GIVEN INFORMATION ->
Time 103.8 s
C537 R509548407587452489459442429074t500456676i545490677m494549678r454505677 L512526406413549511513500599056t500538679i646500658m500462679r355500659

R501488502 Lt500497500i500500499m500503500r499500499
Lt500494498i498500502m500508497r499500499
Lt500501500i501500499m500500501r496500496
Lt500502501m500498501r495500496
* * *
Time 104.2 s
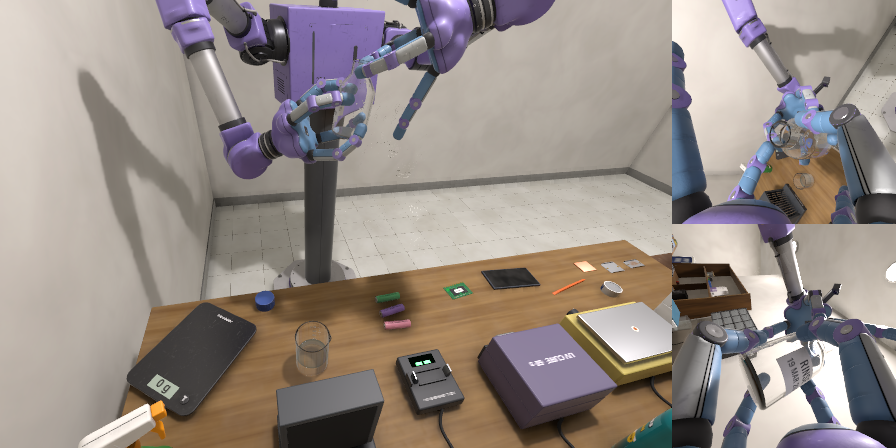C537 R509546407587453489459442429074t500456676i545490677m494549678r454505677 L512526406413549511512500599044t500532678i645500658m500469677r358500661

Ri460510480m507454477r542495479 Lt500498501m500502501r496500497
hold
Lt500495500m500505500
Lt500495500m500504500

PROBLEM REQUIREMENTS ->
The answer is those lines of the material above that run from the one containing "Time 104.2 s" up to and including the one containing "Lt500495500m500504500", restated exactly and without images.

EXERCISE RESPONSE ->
Time 104.2 s
C537 R509546407587453489459442429074t500456676i545490677m494549678r454505677 L512526406413549511512500599044t500532678i645500658m500469677r358500661

Ri460510480m507454477r542495479 Lt500498501m500502501r496500497
hold
Lt500495500m500505500
Lt500495500m500504500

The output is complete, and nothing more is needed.